Kranken-Zusatzversicherungen werden immer beliebter

Deutsche Beschäftigte befinden die Leistungen und die Behandlungsqualität, die durch die gesetzlichen Krankenkassen gewährt wird, zum großen Teil für nicht mehr zufriedenstellend. Rund die Hälfte von ihnen geht davon aus, dass eine Kranken-Zusatzversicherung in Zukunft unverzichtbar wird. Die große Mehrheit (94%) der Befragten ist dementsprechend auch bereit, selbst finanziell aktiv zu werden. Insbesondere Zahnersatzpolicen, aber auch Vorsorgeprodukte sowie Pflegeergänzungsversicherungen sind gefragt. Arbeitgeber können sich vor diesem Hintergrund im aktuellen War for Talents vorteilhaft positionieren, wenn sie solche Zusatzversicherungen fördern und bezuschussen: Über die Hälfte der Befragten (53%) finden die Option einer arbeitgeberfinanzierten Kranken-Zusatzversicherung sehr interessant.

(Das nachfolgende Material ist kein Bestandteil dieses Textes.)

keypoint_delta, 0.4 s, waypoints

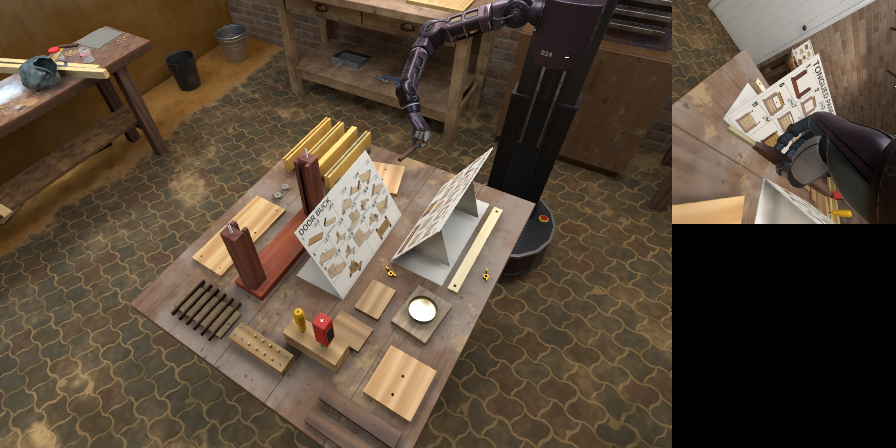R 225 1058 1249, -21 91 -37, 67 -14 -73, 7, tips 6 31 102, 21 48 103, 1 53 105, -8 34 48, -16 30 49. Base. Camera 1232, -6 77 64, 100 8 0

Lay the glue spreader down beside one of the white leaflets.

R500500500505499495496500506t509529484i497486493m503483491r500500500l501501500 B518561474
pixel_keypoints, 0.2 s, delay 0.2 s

Dies sind die zentralen Erkenntnisse aus der Studie „Kranken-Zusatzversicherung – Bedarf an Gesundheitsleistungen“ der Unternehmensberatung Towers Watson. Es wurden rund 1.000 Arbeitnehmer im Alter von 20 bis 55 Jahren befragt, die gesetzlich pflichtig oder freiwillig krankenversichert sind.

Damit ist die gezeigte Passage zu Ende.